Tanaka—formerly the department’s second in command and the current mayor of Gardena—and Carey, who oversaw an internal sheriff’s criminal investigations unit, are charged in a five-count indictment returned Wednesday by a federal grand jury.

H. Dean Steward, one of Tanaka’s attorneys, said his client planned to “aggressively defend” himself in court against “baseless” charges. “After all the facts come to light, we are confident he will be exonerated of any wrongdoing,’’ Steward said.

Carey’s lawyer could not immediately be reached for comment. Tanaka and Carey, both 56, surrendered at the FBI offices in Westwood early Thursday and made an initial Los Angeles federal court appearance before a magistrate judge.

As the allegations demonstrate, “Tanaka had a large role in institutionalizing certain illegal behavior within the sheriff’s department,’’ said acting U.S. Attorney Stephanie Yonekura. “This case also illustrates how leaders who foster and then try to hide a corrupt culture, will be held accountable, just like their subordinates.”

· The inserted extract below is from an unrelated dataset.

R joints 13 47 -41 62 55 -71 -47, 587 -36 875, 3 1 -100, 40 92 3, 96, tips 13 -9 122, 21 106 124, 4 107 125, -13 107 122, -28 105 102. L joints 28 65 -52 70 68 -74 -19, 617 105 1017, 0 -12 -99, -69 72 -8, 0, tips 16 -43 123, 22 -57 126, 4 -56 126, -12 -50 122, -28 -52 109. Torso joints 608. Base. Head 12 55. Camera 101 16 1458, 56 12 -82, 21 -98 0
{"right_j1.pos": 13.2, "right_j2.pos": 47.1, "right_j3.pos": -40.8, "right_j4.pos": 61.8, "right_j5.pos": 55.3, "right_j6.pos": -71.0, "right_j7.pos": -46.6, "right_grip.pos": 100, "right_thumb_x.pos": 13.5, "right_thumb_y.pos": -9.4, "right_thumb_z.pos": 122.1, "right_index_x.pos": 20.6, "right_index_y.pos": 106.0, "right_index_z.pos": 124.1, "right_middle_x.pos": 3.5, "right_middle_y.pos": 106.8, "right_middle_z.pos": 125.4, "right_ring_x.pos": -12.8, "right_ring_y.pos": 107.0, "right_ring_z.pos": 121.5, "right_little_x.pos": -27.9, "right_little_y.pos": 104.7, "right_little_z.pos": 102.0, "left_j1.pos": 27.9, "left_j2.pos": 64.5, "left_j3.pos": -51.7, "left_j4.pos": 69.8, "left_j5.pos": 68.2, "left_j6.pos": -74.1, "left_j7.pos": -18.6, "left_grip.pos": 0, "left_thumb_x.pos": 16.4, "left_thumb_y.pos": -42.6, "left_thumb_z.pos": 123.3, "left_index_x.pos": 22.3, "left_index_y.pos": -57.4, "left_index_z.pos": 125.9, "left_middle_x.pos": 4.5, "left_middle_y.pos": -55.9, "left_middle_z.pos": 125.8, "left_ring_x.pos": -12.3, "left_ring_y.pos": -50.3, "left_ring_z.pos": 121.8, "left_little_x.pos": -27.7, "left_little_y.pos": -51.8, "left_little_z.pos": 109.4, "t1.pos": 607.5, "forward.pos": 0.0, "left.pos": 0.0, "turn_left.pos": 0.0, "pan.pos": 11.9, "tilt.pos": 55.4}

Yonekura declined to answer questions regarding ex-Sheriff Leroy Baca’s possible involvement in the alleged conspiracy.

Tanaka and Carey are charged with conspiracy to obstruct justice, and each is named in one count of obstruction of justice. Carey is charged with two counts of making false declarations for perjuring himself last year during trials of co-conspirators.

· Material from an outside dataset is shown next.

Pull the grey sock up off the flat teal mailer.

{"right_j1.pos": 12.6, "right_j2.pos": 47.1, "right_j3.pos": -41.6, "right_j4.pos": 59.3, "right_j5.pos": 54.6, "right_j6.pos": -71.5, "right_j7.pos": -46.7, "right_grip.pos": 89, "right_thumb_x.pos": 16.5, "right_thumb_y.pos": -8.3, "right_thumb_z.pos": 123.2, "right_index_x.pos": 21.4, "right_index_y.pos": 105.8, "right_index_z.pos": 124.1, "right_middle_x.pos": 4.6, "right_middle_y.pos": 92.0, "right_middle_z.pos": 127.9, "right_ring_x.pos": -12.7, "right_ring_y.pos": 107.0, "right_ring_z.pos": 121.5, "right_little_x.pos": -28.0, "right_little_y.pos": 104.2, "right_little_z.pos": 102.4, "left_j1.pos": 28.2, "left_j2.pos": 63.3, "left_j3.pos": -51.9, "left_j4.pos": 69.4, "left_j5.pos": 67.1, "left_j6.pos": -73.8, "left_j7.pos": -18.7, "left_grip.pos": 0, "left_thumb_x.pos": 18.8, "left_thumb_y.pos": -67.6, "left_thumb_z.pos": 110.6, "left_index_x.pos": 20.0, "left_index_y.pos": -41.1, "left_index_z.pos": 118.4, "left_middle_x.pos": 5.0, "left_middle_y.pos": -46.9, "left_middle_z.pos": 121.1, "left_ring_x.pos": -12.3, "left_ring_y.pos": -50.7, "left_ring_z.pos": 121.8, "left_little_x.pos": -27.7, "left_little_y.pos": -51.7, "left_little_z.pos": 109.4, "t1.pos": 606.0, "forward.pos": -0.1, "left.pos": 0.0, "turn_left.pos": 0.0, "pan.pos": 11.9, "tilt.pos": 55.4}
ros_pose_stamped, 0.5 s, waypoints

According to the indictment, the defendants were well aware of “problems with deputies’’ at the jails, “allegations of rampant abuse of inmates’’ and “insufficient internal investigations’’ into deputy misconduct.

But against that backdrop, Tanaka told deputies assigned to the jails to work in a “gray area,’’ and that he thought the sheriff’s Internal Affairs Bureau should be reduced from 45 investigators to just one, the indictment alleges.

Tanaka and Carey are the eighth and ninth sheriff’s department officials to face criminal charges stemming from actions taken in August 2011 when inmate-turned-FBI informant Anthony Brown was hidden from his FBI handlers.

Brown was booked and re-booked under a series of false names and eventually told the FBI had abandoned him, prosecutors said.

A half-dozen former department officials—two lieutenants, two sergeants and two deputies—were convicted in 2014 for their roles in the cover-up, and received federal prison sentences ranging from 21 to 41 months.

Stephen Leavins, Gregory Thompson, Scott Craig, Maricela Long, Mickey Manzo and Gerard Smith “endeavored to obstruct justice in a misguided attempt’’ to protect the sheriff’s department from outside scrutiny, U.S. District Judge Percy Anderson said before sentencing them.

“Blind obedience to a corrupt culture has serious consequences,’’ the judge said.

All claimed they had been following orders in assisting a legitimate investigation into how and why a cell phone had been smuggled into a jail. But Anderson said an “us-versus-them’’ mentality had been inculcated into them and into jailers and internal investigators alike.

The FBI was investigating claims of excessive force against inmates by sheriff’s department jailers and had intended to have Brown testify to this before a grand jury.

Former deputy James Sexton was separately sentenced to 18 months imprisonment for trying to obstruct the federal probe.

Tanaka, who has been mayor of Gardena since 2005, announced his retirement from the sheriff’s department in March 2013. He then ran for the job of sheriff but was defeated decisively by Jim McDonnell, the former police chief in Long Beach.